First human test of optogenetics highlights its clinical potential
RetroSense Therapeutics, a startup based in Ann Arbor, Michigan, will soon begin the first clinical trial of an optogenetics-based therapy in humans.
Optogenetics has caused a revolution in neuroscience research over the last decade or so, and now looks set to transform the world of gene therapy too.
Restoring vision
In August 2015, the company received FDA approval for human trials of their lead gene therapy candidate to treat blindness due to retinitis pigmentosa (RP) and advanced dry age-related macular degeneration (advanced dry-AMD).
In these conditions, the retina’s photoreceptors gradually die off causing a loss of visual acuity and the ability to see in low-light environments. This progressive degeneration eventually leads to blindness.
RetroSense’s therapy, RST-001, uses a genetically modified virus that has been engineered to contain a gene for a light-sensitive protein from algae (Channelrhodopsin-2 (ChR2)).
This virus will be injected into the eye of up to 15 legally blind patients at the Retina Foundation of the Southwest in Dallas, Texas, in the hope that ChR2 will become expressed on the retinal cells that it infects. These cells will then be light-sensitive and should let the patients see again, although only in blurry black and white.

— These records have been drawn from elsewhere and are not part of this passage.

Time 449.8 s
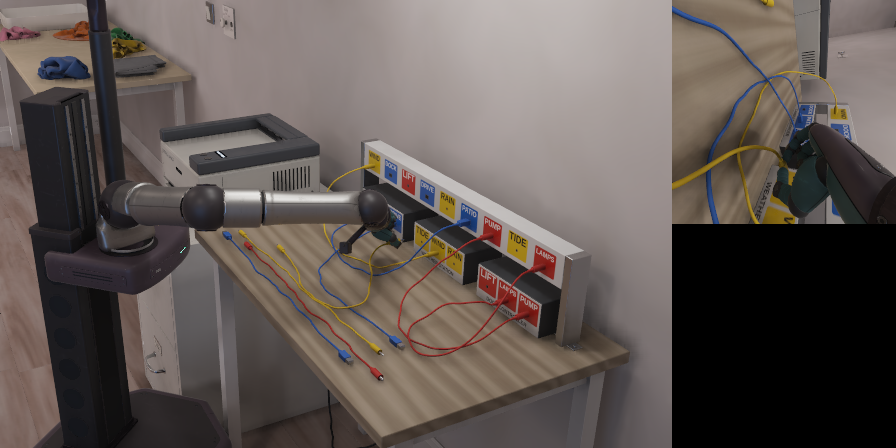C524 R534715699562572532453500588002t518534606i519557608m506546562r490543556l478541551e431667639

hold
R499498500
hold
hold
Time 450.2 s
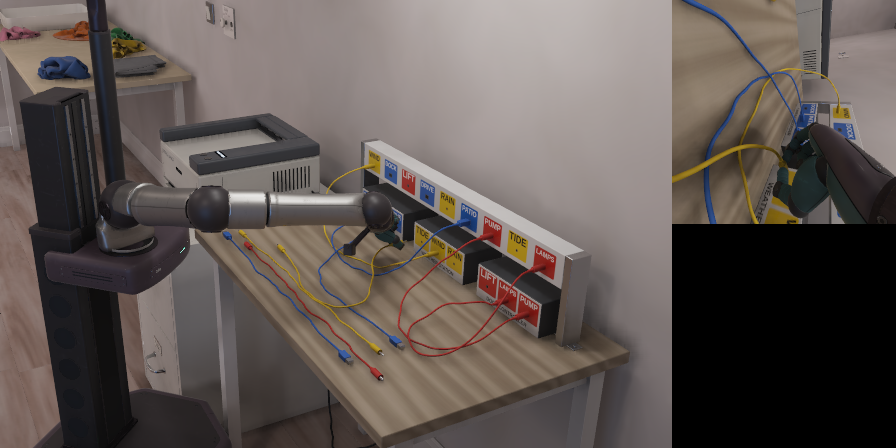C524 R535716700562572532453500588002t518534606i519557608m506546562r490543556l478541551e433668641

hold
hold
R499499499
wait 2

Previous studies in animal models suggest that blind mice treated with RST-001 have some form of vision restored, but because it is so difficult to assess what the mice are seeing, only the results of the clinical trial will reveal how well the therapy works, if at all.
RetroSense, founded in 2009, was set up to help commercialise research from Zhuo-Hua Pan of Wayne State University. To Pan, the eye seemed like the easiest place to use optogenetics as a therapeutic tool. No expensive, specialised hardware is required as light shines directly on the retina.
Clinical Potential
RetroSense is not the only firm looking to develop therapies based on optogenetics.

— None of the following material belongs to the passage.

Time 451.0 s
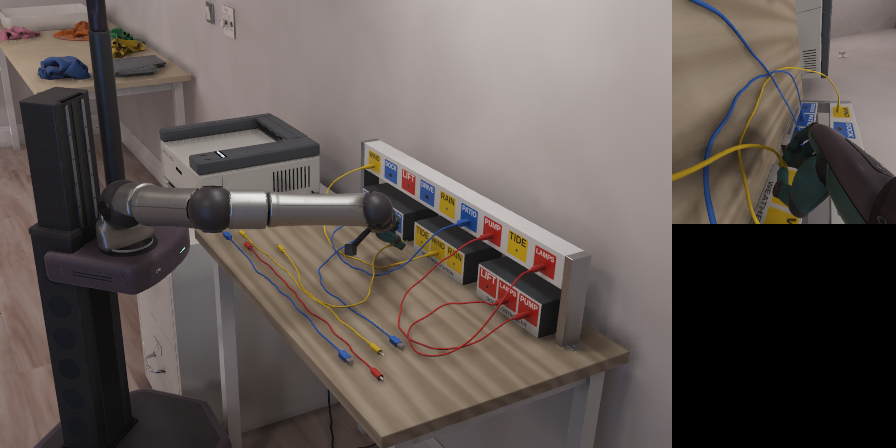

Circuit Therapeutics, founded in 2010, wants to begin clinical trials for an optogenetics therapy to treat chronic pain. The treatment functions by modifying neurons that sense pain so they can be controlled by light.

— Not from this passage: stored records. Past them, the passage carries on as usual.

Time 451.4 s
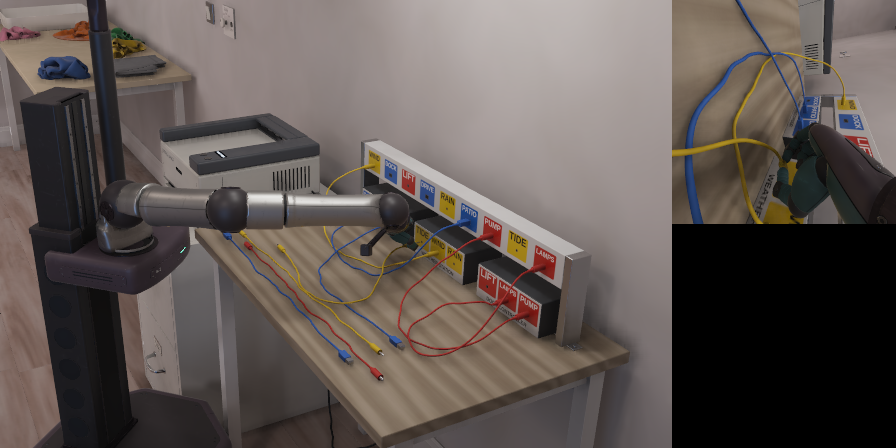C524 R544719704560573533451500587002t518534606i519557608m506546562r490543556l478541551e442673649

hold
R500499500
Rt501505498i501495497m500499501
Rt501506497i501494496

Circuit Therapeutics and other companies are also interested in developing optogenetics for epilepsy, Parkinson’s disease and other neurological conditions.
As the technological hurdles preventing the use of optogenetics in humans are overcome and optogenetic techniques advance to have more control over neurons, therapies based on this breakthrough technology will begin to emerge in the clinic.